In contrast, the OCI Ampere A1 compute leverages the design principles of Arm architecture, distributing processing tasks across a larger number of smaller cores instead of depending on a few, higher-capacity processors. This approach, often referred to as ‘scaling out,’ consumes less power and demands less from facility support systems compared to the ‘scaling up’ characteristic of legacy x86-based processors.

With the addition of Ampere’s Altra CPUs, OCI users can now run AI workloads more efficiently and cost-effectively. Ampere Computing’s Altra Family processors are built with a focus on energy efficiency without sacrificing performance. This makes them ideal for use in power-constrained environments such as cloud data centers. By providing a powerful yet energy-efficient platform, Ampere Computing enables organizations to run AI workloads at a lower cost.

“Amid today’s AI boom, customers are looking for more efficient and economical AI inferencing. With Wallaroo.AI’s migration to Ampere-based OCI A1 instances, we are providing them with a solution, bringing six times the AI inferencing performance while using significantly less money and power,” Jeff Wittich, Chief Product Officer at Ampere

Wallaroo.AI Enterprise Edition

The Wallaroo.AI Enterprise Edition is an optimized machine learning platform that offers scalable and efficient solutions for running AI applications on OCI A1 instances. Thanks to the benefits of the Wallaroo.ai platform, the extra software-derived performance gains are even larger, and the efficiently managed workloads provide more cost savings on top of already competitively priced Ampere OCI A1 instances. Wallaroo.AI leverages the full power of the Altra 

Family processors to deliver even further performance gains and cost savings for businesses.

  • Wallaroo.AI provides AI teams with diverse setup options, supporting both Arm-based and x86-based processors, with or without a GPU.
  • The Wallaroo.ai platform running on Ampere Altra cloud native processors enables shorter feedback loops and a more agile enterprise.
  • Organizations realize faster return on investment (ROI) on their AI projects, which consume less power at a lower cost per inference.

Ampere-based A1.Flex instances on OCI are open to all OCI clients. When integrated with Wallaroo.AI’s tailored ML production platform and it’s Rust-based inference engine, deploying production ML to OCI is both simpler and more energy-efficient. The collaborative solution from 

Wallaroo.AI, Ampere, and OCI empowers you to achieve more with fewer resources.

“This breakthrough Wallaroo.AI/Ampere solution running on OCI A1 allows enterprises to improve inference performance up to six times, increase energy efficiency, and balance their ML workloads across available compute resources much more effectively, all of which is critical to meeting the huge demand for AI computing resources today also while addressing the sustainability impact of the explosion in AI,” Vid Jain, CEO at Wallaroo.AI.

Benchmark test results for the solution

Recently, the engineering teams at Wallaroo.AI conducted benchmark tests to validate the enhanced solution developed in collaboration with Ampere.
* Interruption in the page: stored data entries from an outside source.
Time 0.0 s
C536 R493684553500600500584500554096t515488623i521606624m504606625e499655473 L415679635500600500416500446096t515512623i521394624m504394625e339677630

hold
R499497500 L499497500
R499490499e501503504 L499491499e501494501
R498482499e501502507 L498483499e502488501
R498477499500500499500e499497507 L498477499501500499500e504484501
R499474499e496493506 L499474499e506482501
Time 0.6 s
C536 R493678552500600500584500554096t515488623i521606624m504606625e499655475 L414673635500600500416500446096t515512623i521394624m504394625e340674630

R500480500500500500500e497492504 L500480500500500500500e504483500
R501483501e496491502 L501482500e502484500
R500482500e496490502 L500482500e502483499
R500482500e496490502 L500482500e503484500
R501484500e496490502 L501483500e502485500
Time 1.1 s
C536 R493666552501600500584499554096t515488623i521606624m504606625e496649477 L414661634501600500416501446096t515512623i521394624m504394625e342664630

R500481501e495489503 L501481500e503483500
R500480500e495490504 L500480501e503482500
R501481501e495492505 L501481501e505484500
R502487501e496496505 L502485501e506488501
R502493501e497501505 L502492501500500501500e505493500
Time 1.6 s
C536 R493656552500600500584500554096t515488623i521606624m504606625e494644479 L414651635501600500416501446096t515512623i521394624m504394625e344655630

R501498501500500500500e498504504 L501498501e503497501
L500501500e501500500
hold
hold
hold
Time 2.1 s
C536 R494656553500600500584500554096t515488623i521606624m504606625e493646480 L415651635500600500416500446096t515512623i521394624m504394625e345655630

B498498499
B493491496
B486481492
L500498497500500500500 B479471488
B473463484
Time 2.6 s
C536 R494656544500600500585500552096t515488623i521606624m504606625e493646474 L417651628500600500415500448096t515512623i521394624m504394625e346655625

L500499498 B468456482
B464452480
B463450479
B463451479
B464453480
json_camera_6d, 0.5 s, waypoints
Test results on the OCI platform using the computer vision ResNet-50 model showed that the joint Wallaroo.AI and Ampere solution reduced inference time from 100 ms to 17 ms.

The testing revealed that the Wallaroo and Ampere solution significantly outperformed, delivering a six-fold increase in performance compared to typical containerized x86 deployments on OCI. Additionally, it required less power to manage complex ML use cases in a production environment.

Performance benchmarks:

  • Running Wallaroo.AI Enterprise Edition ML production platform on Ampere Altra 64-bit A1 Flex VM on OCI + Ampere Optimized AI Framework needs only 17ms per inference (chart bar A).
  • The Wallaroo.AI ML production platform running on x86 needs 53 ms per inference (chart bar B).
  • Common ML Containerized Deployment on x86 (without Wallaroo.AI) needs >100 ms per inference (chart bar C).